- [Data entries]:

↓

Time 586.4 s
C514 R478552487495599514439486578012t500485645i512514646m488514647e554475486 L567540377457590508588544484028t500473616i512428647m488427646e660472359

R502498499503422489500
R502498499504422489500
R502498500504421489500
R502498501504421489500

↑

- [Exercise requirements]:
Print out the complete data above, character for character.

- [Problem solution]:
Time 586.4 s
C514 R478552487495599514439486578012t500485645i512514646m488514647e554475486 L567540377457590508588544484028t500473616i512428647m488427646e660472359

R502498499503422489500
R502498499504422489500
R502498500504421489500
R502498501504421489500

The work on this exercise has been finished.